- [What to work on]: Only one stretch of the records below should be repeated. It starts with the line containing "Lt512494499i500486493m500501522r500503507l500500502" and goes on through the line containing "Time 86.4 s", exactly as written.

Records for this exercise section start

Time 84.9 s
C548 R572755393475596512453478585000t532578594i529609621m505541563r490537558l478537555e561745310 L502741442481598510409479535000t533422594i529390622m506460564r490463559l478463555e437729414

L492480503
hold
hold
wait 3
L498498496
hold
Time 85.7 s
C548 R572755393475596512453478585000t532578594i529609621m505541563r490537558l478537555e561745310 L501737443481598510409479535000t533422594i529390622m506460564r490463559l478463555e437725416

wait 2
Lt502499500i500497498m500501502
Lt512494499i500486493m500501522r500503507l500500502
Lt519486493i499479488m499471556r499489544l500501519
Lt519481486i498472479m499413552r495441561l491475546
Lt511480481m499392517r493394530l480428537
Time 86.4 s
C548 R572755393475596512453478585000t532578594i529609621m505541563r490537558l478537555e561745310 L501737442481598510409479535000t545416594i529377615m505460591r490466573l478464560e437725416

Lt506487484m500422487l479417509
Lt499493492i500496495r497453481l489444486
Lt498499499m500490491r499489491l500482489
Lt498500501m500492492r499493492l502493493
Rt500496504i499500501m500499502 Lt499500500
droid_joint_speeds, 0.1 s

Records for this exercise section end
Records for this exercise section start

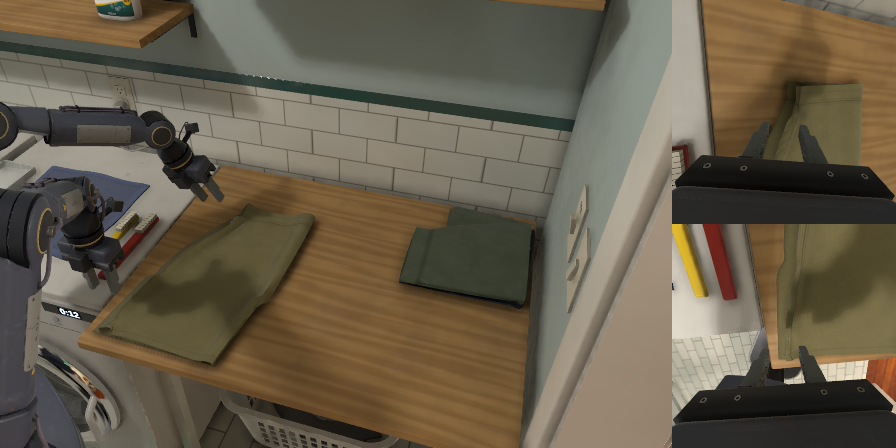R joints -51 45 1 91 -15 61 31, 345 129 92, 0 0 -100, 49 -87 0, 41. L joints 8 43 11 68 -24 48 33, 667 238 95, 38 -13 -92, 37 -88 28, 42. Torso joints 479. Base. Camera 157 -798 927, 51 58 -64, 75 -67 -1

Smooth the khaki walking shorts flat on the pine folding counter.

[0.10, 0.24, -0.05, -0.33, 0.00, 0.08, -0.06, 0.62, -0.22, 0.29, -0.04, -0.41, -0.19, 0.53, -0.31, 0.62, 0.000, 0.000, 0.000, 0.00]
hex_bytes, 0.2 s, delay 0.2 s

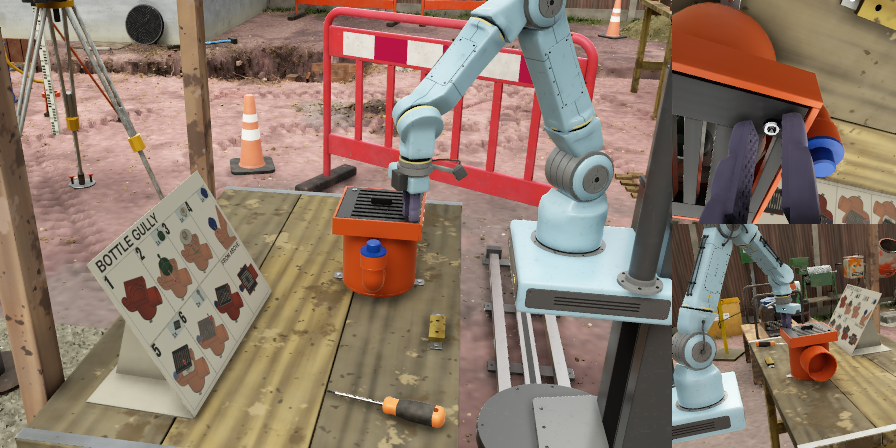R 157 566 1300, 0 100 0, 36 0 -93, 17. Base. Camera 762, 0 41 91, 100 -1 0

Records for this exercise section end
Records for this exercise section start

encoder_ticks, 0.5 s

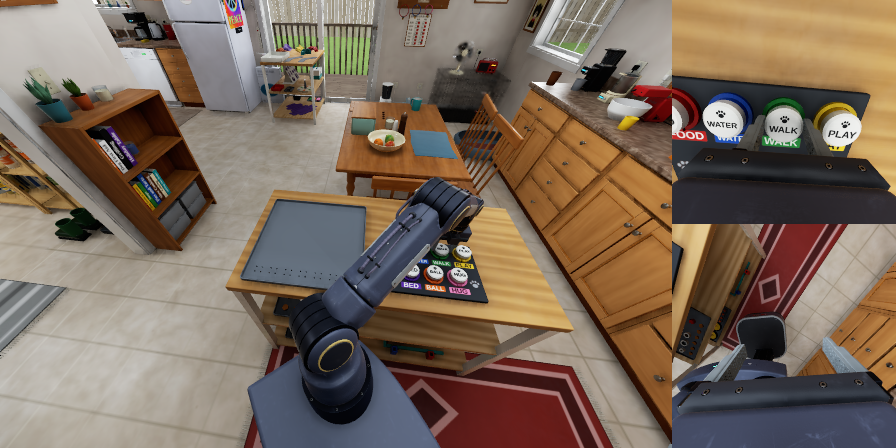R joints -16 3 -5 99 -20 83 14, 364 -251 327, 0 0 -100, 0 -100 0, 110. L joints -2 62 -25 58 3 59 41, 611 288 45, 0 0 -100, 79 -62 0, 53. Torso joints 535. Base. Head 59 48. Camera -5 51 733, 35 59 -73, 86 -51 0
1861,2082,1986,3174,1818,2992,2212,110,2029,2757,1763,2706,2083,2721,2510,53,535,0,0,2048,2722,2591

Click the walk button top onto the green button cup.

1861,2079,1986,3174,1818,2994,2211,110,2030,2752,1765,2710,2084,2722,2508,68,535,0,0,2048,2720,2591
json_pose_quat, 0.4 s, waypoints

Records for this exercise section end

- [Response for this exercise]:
Lt512494499i500486493m500501522r500503507l500500502
Lt519486493i499479488m499471556r499489544l500501519
Lt519481486i498472479m499413552r495441561l491475546
Lt511480481m499392517r493394530l480428537
Time 86.4 s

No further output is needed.